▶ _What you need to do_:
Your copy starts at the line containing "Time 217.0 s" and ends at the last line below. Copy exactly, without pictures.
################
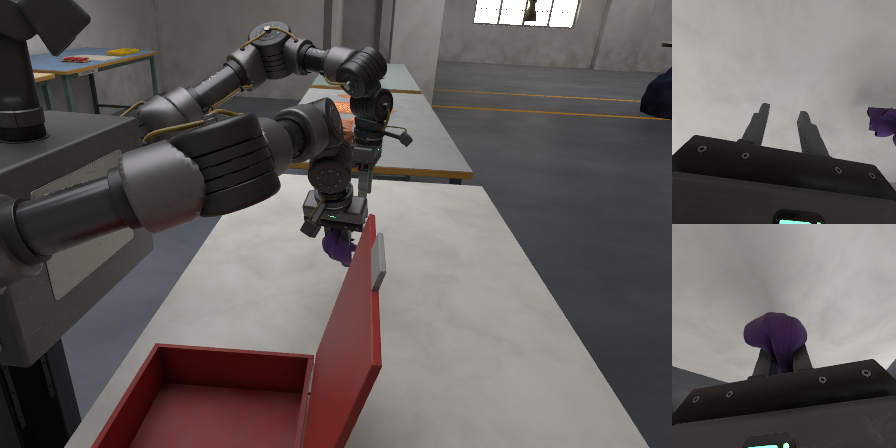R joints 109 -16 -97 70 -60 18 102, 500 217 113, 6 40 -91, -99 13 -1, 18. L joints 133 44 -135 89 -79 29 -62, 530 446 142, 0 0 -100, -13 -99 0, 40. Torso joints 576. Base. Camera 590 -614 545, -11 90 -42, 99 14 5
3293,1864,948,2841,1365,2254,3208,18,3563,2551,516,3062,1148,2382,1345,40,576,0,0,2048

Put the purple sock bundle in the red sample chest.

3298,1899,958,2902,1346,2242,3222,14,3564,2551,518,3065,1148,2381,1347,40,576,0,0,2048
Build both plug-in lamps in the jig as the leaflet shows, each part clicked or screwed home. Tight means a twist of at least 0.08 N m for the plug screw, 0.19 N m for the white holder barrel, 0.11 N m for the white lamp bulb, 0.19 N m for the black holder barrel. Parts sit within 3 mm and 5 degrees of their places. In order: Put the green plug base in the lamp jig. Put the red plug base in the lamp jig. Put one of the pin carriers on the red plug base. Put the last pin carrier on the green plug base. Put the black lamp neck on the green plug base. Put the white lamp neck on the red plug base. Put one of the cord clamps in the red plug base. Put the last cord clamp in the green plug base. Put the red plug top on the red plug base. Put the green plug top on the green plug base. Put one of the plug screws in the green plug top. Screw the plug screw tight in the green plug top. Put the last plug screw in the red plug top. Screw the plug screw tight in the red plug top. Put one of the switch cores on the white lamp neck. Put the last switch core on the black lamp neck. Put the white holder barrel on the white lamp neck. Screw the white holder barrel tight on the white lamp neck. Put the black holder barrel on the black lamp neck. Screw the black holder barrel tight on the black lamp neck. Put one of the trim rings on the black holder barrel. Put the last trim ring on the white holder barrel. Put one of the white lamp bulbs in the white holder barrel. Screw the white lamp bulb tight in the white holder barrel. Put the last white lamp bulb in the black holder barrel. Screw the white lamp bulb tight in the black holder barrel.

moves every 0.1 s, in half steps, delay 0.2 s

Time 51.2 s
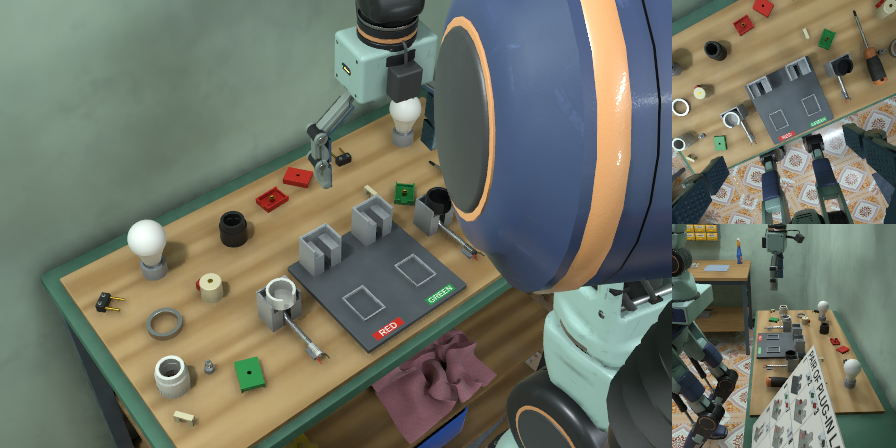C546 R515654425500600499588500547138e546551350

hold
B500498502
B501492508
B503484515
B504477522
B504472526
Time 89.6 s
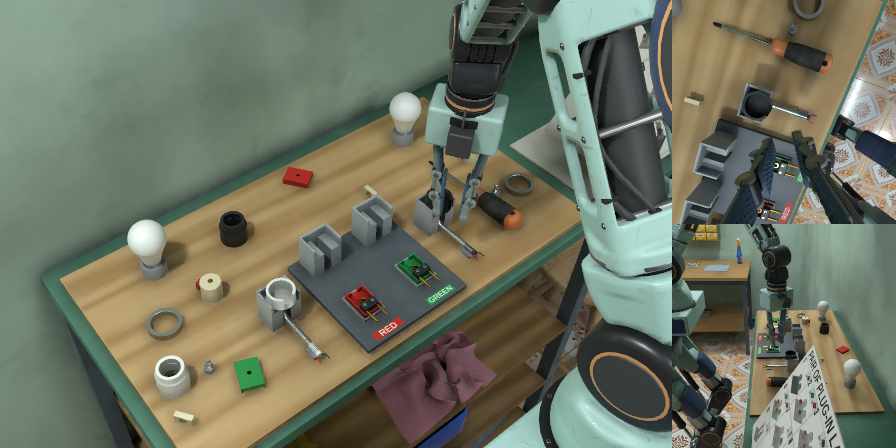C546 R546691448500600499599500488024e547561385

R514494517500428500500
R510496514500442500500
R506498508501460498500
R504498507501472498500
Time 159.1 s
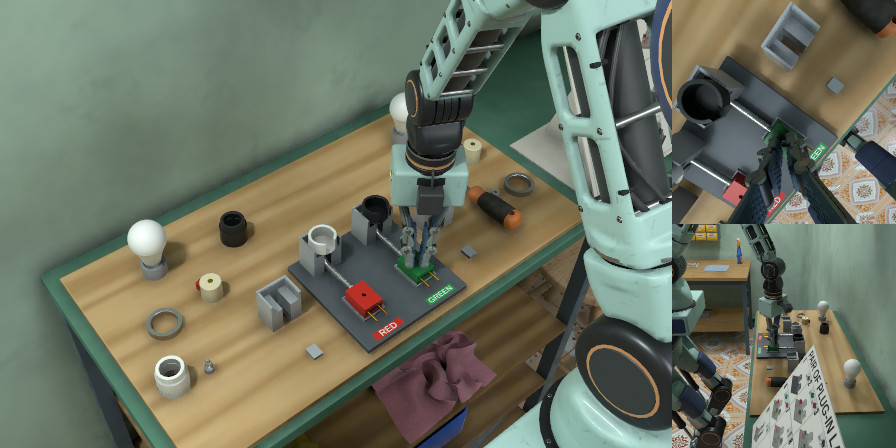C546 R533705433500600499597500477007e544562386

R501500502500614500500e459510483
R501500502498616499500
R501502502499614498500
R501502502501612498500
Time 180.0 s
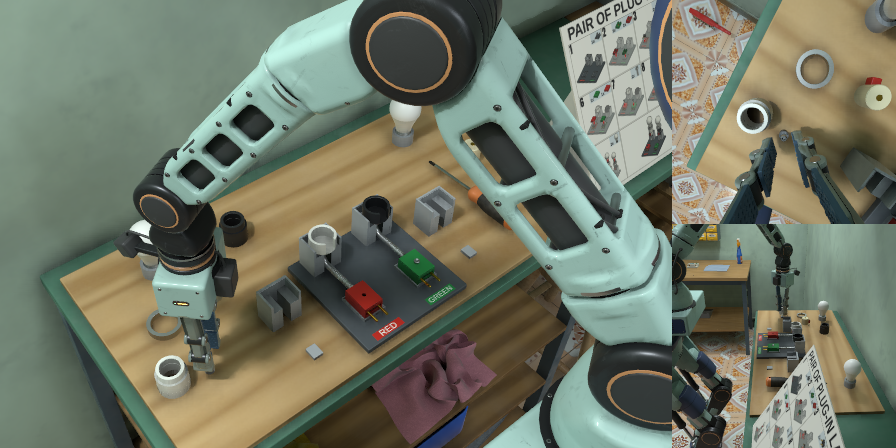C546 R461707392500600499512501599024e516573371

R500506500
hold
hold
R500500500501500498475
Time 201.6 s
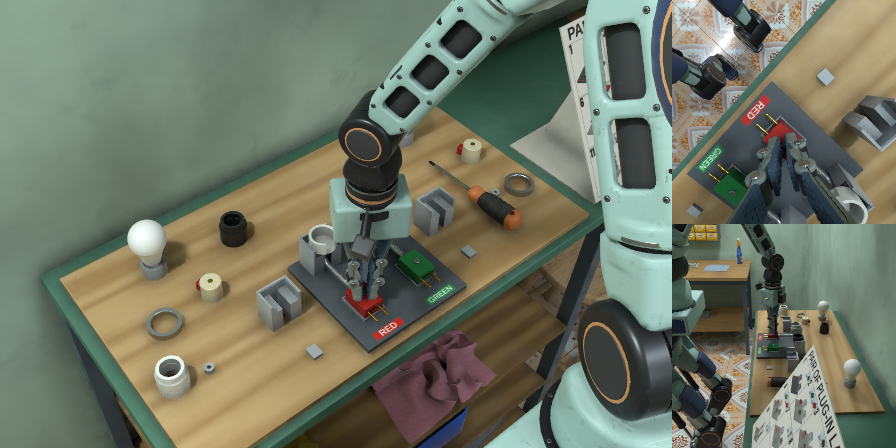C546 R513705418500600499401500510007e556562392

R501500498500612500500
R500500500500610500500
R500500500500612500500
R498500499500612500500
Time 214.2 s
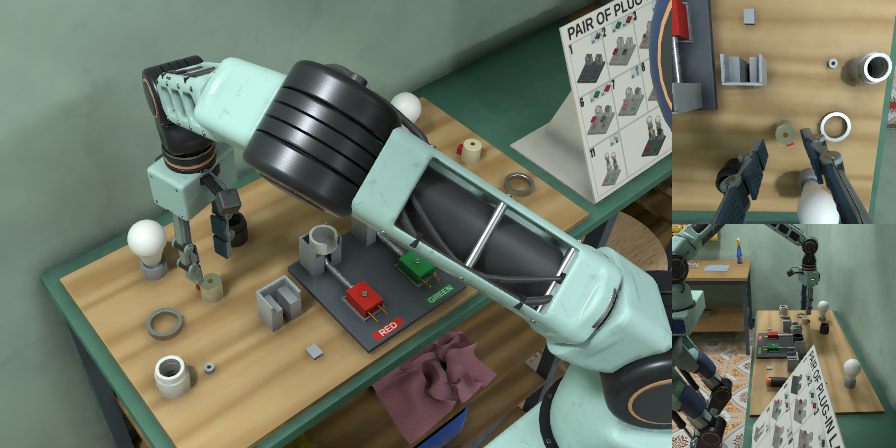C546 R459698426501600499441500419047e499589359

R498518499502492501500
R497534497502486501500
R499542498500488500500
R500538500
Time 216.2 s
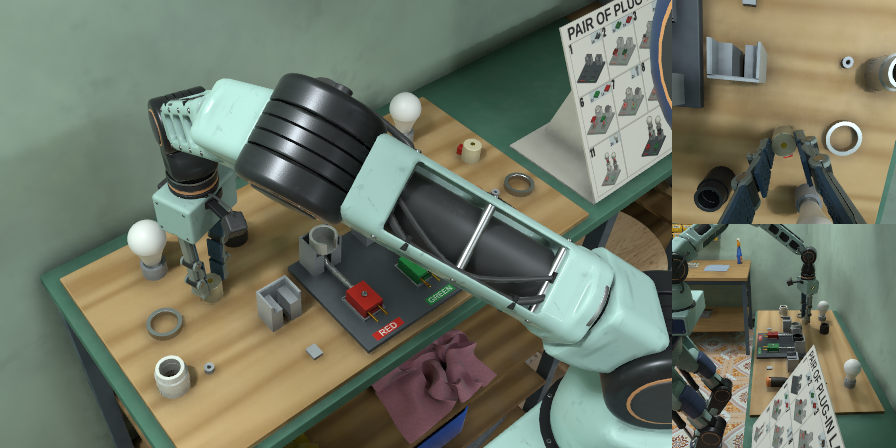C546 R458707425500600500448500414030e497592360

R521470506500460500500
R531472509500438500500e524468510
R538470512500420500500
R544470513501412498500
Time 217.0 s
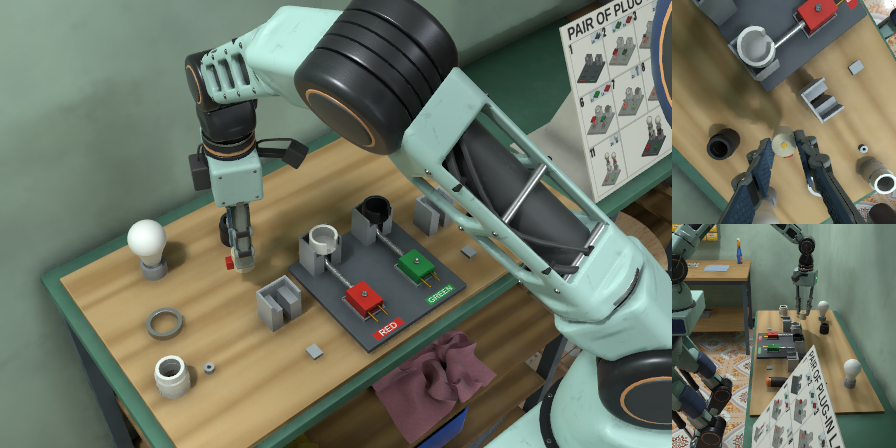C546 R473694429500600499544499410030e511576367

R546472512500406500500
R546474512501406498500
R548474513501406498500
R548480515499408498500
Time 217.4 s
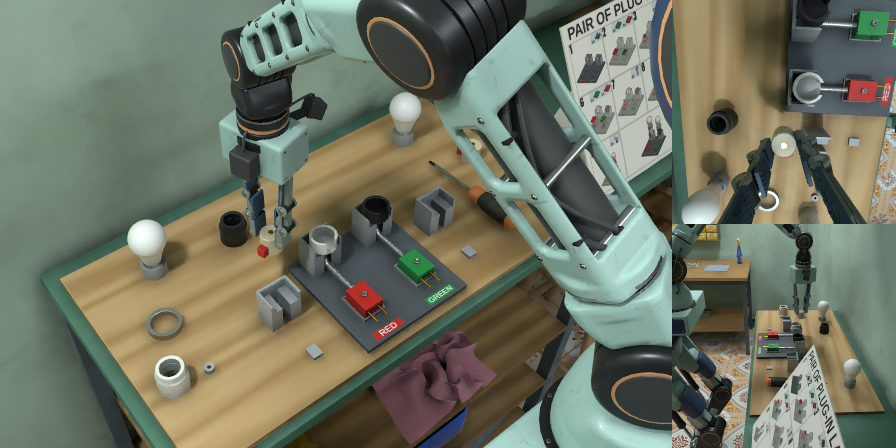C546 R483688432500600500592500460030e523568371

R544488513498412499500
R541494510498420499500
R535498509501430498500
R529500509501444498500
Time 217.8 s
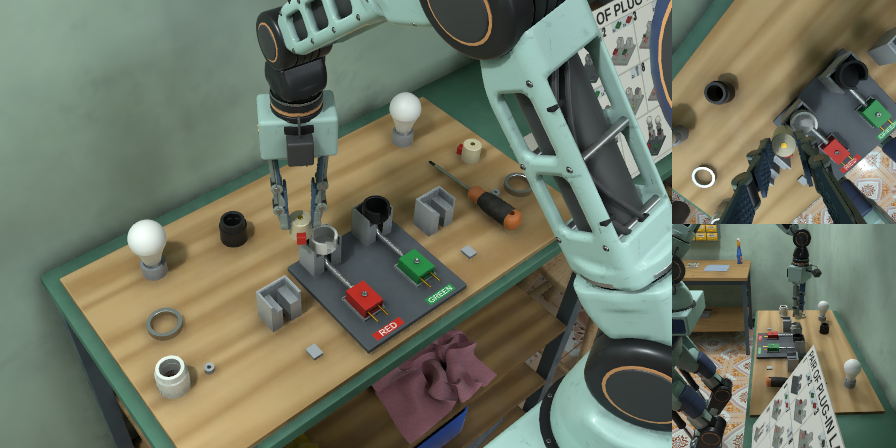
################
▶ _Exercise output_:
Time 217.0 s
C546 R473694429500600499544499410030e511576367

R546472512500406500500
R546474512501406498500
R548474513501406498500
R548480515499408498500
Time 217.4 s
C546 R483688432500600500592500460030e523568371

R544488513498412499500
R541494510498420499500
R535498509501430498500
R529500509501444498500
Time 217.8 s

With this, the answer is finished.